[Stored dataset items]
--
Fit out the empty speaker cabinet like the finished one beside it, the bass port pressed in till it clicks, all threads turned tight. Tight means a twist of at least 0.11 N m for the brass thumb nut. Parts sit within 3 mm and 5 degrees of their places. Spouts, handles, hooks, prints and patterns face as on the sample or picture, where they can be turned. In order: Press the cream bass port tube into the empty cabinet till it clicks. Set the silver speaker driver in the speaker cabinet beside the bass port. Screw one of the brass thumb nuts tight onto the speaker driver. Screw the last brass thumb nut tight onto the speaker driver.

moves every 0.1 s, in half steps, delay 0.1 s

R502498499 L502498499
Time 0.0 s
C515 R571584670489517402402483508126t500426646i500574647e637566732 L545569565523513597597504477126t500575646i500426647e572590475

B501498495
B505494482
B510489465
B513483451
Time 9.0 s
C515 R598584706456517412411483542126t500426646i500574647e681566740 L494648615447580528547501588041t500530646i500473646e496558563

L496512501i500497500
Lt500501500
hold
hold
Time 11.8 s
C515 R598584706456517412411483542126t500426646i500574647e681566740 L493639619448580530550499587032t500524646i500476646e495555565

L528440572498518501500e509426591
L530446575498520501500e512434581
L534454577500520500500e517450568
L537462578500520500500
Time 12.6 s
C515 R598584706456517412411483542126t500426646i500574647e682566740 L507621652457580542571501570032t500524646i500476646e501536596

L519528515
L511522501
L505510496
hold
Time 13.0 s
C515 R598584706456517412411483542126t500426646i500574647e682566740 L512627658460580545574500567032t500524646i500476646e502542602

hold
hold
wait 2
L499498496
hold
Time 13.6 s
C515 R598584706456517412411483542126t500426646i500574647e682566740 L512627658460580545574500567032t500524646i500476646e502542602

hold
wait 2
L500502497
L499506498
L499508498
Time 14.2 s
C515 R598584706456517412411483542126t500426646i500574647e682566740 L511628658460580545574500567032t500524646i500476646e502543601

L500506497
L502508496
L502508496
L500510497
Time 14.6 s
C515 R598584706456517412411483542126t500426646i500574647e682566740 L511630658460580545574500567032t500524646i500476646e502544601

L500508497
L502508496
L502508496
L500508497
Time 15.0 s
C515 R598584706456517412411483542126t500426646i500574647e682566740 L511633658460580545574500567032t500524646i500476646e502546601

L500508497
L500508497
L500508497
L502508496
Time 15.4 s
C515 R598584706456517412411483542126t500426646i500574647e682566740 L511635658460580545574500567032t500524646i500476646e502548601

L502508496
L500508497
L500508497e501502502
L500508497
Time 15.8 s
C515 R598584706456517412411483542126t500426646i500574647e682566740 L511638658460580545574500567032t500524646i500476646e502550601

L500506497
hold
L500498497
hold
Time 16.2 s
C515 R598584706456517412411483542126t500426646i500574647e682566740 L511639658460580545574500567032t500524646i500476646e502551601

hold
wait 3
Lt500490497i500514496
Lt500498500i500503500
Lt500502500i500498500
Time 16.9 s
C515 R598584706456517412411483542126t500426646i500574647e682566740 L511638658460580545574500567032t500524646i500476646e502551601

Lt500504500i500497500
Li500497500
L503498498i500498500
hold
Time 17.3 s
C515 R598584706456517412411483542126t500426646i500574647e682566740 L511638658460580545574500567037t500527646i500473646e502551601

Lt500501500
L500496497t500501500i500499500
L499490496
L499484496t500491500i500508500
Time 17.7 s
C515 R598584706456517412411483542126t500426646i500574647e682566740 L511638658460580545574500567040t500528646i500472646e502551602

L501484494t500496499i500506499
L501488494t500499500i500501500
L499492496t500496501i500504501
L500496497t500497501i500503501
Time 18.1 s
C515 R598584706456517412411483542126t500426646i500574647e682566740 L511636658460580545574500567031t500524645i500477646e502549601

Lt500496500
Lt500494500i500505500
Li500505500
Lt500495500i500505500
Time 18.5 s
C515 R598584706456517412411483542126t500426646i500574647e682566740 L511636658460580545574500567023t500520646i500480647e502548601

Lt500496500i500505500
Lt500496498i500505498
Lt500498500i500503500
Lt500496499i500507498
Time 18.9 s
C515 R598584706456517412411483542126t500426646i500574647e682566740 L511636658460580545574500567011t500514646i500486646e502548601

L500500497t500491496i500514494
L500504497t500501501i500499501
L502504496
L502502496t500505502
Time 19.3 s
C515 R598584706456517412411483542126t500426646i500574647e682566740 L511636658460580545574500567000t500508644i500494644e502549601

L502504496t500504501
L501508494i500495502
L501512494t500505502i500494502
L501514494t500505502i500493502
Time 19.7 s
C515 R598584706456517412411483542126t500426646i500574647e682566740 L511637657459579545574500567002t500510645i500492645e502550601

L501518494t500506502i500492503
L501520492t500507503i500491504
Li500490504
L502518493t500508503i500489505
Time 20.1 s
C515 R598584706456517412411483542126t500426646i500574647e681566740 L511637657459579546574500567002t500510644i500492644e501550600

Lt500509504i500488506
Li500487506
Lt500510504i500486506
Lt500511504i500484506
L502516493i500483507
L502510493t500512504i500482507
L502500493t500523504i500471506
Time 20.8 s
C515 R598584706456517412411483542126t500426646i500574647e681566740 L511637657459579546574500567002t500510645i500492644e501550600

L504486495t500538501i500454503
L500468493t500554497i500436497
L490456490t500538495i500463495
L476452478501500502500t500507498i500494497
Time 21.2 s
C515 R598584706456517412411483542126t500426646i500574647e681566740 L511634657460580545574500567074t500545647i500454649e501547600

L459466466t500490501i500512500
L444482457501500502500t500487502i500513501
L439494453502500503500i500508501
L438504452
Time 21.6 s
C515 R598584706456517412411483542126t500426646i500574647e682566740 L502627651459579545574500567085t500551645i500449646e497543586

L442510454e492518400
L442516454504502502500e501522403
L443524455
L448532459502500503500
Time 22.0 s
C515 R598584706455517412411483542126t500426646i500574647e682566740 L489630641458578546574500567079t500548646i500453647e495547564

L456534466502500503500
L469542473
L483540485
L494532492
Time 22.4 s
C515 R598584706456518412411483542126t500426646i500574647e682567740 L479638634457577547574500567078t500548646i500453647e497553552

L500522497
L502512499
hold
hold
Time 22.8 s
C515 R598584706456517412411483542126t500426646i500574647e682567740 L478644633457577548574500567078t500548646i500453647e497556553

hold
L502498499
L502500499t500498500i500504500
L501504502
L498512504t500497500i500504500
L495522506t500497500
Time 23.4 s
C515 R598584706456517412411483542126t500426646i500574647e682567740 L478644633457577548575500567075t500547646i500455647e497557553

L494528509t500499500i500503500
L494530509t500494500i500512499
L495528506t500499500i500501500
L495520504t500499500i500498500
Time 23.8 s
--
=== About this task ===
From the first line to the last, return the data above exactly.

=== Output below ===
Fit out the empty speaker cabinet like the finished one beside it, the bass port pressed in till it clicks, all threads turned tight. Tight means a twist of at least 0.11 N m for the brass thumb nut. Parts sit within 3 mm and 5 degrees of their places. Spouts, handles, hooks, prints and patterns face as on the sample or picture, where they can be turned. In order: Press the cream bass port tube into the empty cabinet till it clicks. Set the silver speaker driver in the speaker cabinet beside the bass port. Screw one of the brass thumb nuts tight onto the speaker driver. Screw the last brass thumb nut tight onto the speaker driver.

moves every 0.1 s, in half steps, delay 0.1 s

R502498499 L502498499
Time 0.0 s
C515 R571584670489517402402483508126t500426646i500574647e637566732 L545569565523513597597504477126t500575646i500426647e572590475

B501498495
B505494482
B510489465
B513483451
Time 9.0 s
C515 R598584706456517412411483542126t500426646i500574647e681566740 L494648615447580528547501588041t500530646i500473646e496558563

L496512501i500497500
Lt500501500
hold
hold
Time 11.8 s
C515 R598584706456517412411483542126t500426646i500574647e681566740 L493639619448580530550499587032t500524646i500476646e495555565

L528440572498518501500e509426591
L530446575498520501500e512434581
L534454577500520500500e517450568
L537462578500520500500
Time 12.6 s
C515 R598584706456517412411483542126t500426646i500574647e682566740 L507621652457580542571501570032t500524646i500476646e501536596

L519528515
L511522501
L505510496
hold
Time 13.0 s
C515 R598584706456517412411483542126t500426646i500574647e682566740 L512627658460580545574500567032t500524646i500476646e502542602

hold
hold
wait 2
L499498496
hold
Time 13.6 s
C515 R598584706456517412411483542126t500426646i500574647e682566740 L512627658460580545574500567032t500524646i500476646e502542602

hold
wait 2
L500502497
L499506498
L499508498
Time 14.2 s
C515 R598584706456517412411483542126t500426646i500574647e682566740 L511628658460580545574500567032t500524646i500476646e502543601

L500506497
L502508496
L502508496
L500510497
Time 14.6 s
C515 R598584706456517412411483542126t500426646i500574647e682566740 L511630658460580545574500567032t500524646i500476646e502544601

L500508497
L502508496
L502508496
L500508497
Time 15.0 s
C515 R598584706456517412411483542126t500426646i500574647e682566740 L511633658460580545574500567032t500524646i500476646e502546601

L500508497
L500508497
L500508497
L502508496
Time 15.4 s
C515 R598584706456517412411483542126t500426646i500574647e682566740 L511635658460580545574500567032t500524646i500476646e502548601

L502508496
L500508497
L500508497e501502502
L500508497
Time 15.8 s
C515 R598584706456517412411483542126t500426646i500574647e682566740 L511638658460580545574500567032t500524646i500476646e502550601

L500506497
hold
L500498497
hold
Time 16.2 s
C515 R598584706456517412411483542126t500426646i500574647e682566740 L511639658460580545574500567032t500524646i500476646e502551601

hold
wait 3
Lt500490497i500514496
Lt500498500i500503500
Lt500502500i500498500
Time 16.9 s
C515 R598584706456517412411483542126t500426646i500574647e682566740 L511638658460580545574500567032t500524646i500476646e502551601

Lt500504500i500497500
Li500497500
L503498498i500498500
hold
Time 17.3 s
C515 R598584706456517412411483542126t500426646i500574647e682566740 L511638658460580545574500567037t500527646i500473646e502551601

Lt500501500
L500496497t500501500i500499500
L499490496
L499484496t500491500i500508500
Time 17.7 s
C515 R598584706456517412411483542126t500426646i500574647e682566740 L511638658460580545574500567040t500528646i500472646e502551602

L501484494t500496499i500506499
L501488494t500499500i500501500
L499492496t500496501i500504501
L500496497t500497501i500503501
Time 18.1 s
C515 R598584706456517412411483542126t500426646i500574647e682566740 L511636658460580545574500567031t500524645i500477646e502549601

Lt500496500
Lt500494500i500505500
Li500505500
Lt500495500i500505500
Time 18.5 s
C515 R598584706456517412411483542126t500426646i500574647e682566740 L511636658460580545574500567023t500520646i500480647e502548601

Lt500496500i500505500
Lt500496498i500505498
Lt500498500i500503500
Lt500496499i500507498
Time 18.9 s
C515 R598584706456517412411483542126t500426646i500574647e682566740 L511636658460580545574500567011t500514646i500486646e502548601

L500500497t500491496i500514494
L500504497t500501501i500499501
L502504496
L502502496t500505502
Time 19.3 s
C515 R598584706456517412411483542126t500426646i500574647e682566740 L511636658460580545574500567000t500508644i500494644e502549601

L502504496t500504501
L501508494i500495502
L501512494t500505502i500494502
L501514494t500505502i500493502
Time 19.7 s
C515 R598584706456517412411483542126t500426646i500574647e682566740 L511637657459579545574500567002t500510645i500492645e502550601

L501518494t500506502i500492503
L501520492t500507503i500491504
Li500490504
L502518493t500508503i500489505
Time 20.1 s
C515 R598584706456517412411483542126t500426646i500574647e681566740 L511637657459579546574500567002t500510644i500492644e501550600

Lt500509504i500488506
Li500487506
Lt500510504i500486506
Lt500511504i500484506
L502516493i500483507
L502510493t500512504i500482507
L502500493t500523504i500471506
Time 20.8 s
C515 R598584706456517412411483542126t500426646i500574647e681566740 L511637657459579546574500567002t500510645i500492644e501550600

L504486495t500538501i500454503
L500468493t500554497i500436497
L490456490t500538495i500463495
L476452478501500502500t500507498i500494497
Time 21.2 s
C515 R598584706456517412411483542126t500426646i500574647e681566740 L511634657460580545574500567074t500545647i500454649e501547600

L459466466t500490501i500512500
L444482457501500502500t500487502i500513501
L439494453502500503500i500508501
L438504452
Time 21.6 s
C515 R598584706456517412411483542126t500426646i500574647e682566740 L502627651459579545574500567085t500551645i500449646e497543586

L442510454e492518400
L442516454504502502500e501522403
L443524455
L448532459502500503500
Time 22.0 s
C515 R598584706455517412411483542126t500426646i500574647e682566740 L489630641458578546574500567079t500548646i500453647e495547564

L456534466502500503500
L469542473
L483540485
L494532492
Time 22.4 s
C515 R598584706456518412411483542126t500426646i500574647e682567740 L479638634457577547574500567078t500548646i500453647e497553552

L500522497
L502512499
hold
hold
Time 22.8 s
C515 R598584706456517412411483542126t500426646i500574647e682567740 L478644633457577548574500567078t500548646i500453647e497556553

hold
L502498499
L502500499t500498500i500504500
L501504502
L498512504t500497500i500504500
L495522506t500497500
Time 23.4 s
C515 R598584706456517412411483542126t500426646i500574647e682567740 L478644633457577548575500567075t500547646i500455647e497557553

L494528509t500499500i500503500
L494530509t500494500i500512499
L495528506t500499500i500501500
L495520504t500499500i500498500
Time 23.8 s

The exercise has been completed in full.